The hope will be that this is an anomaly – a ‘freak accident’ in casual parlance. If it is a systemic error either mechanical or electronic, then this is a larger concern for the airlines that fly Boeing Dreamliner 787 aircraft. Let’s hope it isn’t. If it is, it will pile on the woes to Boeing’s existing stack.
Qantas has handled its recovery really badly, but so have almost every airline, airport, baggage handling, airline catering and any other air travel related company worldwide.
Qantas is in the public’s cross-hairs because most Australians would like to think of it as ‘their’ airline. A view that the Qantas marketing and PR team encourage. Well, its come back to bite them. And for that they do need to take responsibility.

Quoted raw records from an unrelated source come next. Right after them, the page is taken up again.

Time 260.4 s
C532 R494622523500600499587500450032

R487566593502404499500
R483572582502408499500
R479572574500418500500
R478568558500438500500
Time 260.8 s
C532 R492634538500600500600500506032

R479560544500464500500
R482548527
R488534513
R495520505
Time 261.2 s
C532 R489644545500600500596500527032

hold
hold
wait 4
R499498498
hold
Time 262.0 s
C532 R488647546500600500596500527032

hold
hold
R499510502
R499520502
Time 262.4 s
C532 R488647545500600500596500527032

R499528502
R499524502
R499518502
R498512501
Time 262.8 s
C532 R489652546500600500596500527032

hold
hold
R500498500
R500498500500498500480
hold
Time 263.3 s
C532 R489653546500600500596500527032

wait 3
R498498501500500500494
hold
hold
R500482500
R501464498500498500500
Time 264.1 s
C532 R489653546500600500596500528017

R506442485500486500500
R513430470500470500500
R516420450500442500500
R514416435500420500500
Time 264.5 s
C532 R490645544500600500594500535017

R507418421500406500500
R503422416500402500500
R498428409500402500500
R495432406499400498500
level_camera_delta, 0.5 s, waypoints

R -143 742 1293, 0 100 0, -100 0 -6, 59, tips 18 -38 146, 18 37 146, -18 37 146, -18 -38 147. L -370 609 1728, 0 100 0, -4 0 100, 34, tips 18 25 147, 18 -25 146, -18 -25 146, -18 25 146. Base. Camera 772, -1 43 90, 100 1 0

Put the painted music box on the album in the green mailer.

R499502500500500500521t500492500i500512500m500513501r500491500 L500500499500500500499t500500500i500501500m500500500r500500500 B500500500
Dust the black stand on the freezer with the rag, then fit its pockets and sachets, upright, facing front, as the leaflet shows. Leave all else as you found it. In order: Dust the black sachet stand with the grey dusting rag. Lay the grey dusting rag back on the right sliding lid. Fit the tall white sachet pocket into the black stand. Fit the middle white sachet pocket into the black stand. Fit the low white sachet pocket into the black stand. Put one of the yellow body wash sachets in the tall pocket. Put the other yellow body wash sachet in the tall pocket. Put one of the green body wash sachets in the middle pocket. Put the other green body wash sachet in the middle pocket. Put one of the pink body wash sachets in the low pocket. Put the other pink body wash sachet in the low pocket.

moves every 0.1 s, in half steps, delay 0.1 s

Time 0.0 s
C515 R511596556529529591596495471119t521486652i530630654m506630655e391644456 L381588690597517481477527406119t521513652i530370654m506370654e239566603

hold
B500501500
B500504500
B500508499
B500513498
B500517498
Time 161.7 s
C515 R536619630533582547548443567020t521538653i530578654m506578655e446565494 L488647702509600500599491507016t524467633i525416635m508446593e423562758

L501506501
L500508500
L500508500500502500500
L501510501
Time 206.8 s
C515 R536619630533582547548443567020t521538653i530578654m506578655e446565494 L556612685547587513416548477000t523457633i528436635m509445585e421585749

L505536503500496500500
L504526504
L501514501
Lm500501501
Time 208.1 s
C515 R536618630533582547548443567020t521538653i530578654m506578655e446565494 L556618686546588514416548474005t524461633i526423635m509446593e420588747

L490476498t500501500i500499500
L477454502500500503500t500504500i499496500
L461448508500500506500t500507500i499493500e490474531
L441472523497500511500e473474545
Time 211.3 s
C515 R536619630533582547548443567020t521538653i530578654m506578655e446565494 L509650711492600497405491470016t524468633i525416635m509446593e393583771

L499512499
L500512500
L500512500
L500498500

Just remember that airines globally are expected to lose a minimum of US$314 billion due to the pandemic. In 2020 alone over 40 airlines went bankrupt or ceased operations despite in some cases massive public subsidy.
Although some were small regional airlines many were large and international. Think Avianca and LATAM in South America, or South African Airways.
Here, Virgin Australia went into administration only to be reborn with private capital. Airlines, including Qantas had to save any amount of money they could. Their operations were slashed by around 80 or 90% and despite government subsidy – unloading staff, although personally devastating, was an inevitable consequence.
Alan Joyce is (forgive the casual racism, but I am quoting a squad of twitter trolls) not an ‘evil supernatural leprechaun’. He has been a cut-throat data and maths based CEO that has brought riches to shareholders, executives, kept Qantas solvent, expanded the companies market share, and continued to keep passengers in the air, albeit delayed and without luggage sometimes. And he’s politically savvy too, maybe not as much as ex politician led Regional Express that got the lions share of public money.
Sure Joyce is an industrial hard-arse, but that is a tradition started at Qantas two decades before by previous CEO Geoff Dixon who was a great outsourcer and supporter of John Howard’s anti-worker ’Work Choices’ industrial reforms.
I understand the relief that Qantas bashing gives people who suffer the maelstrom that air travel is these days. But lets recognise it as that – venting, and who better to blame than a (former?) national icon. Lets not pretend that other airlines – including Virgin Australia, but with the possible exception of REX, have treated the public very much better.
I’m getting off my soapbox now. And this was going to be a short little article!
Disclosure: The author holds equities in Qantas and Regional Express, other airline and travel-related entities, and until recently in Sydney Airport. You can find additional details at the end of the T&C’s.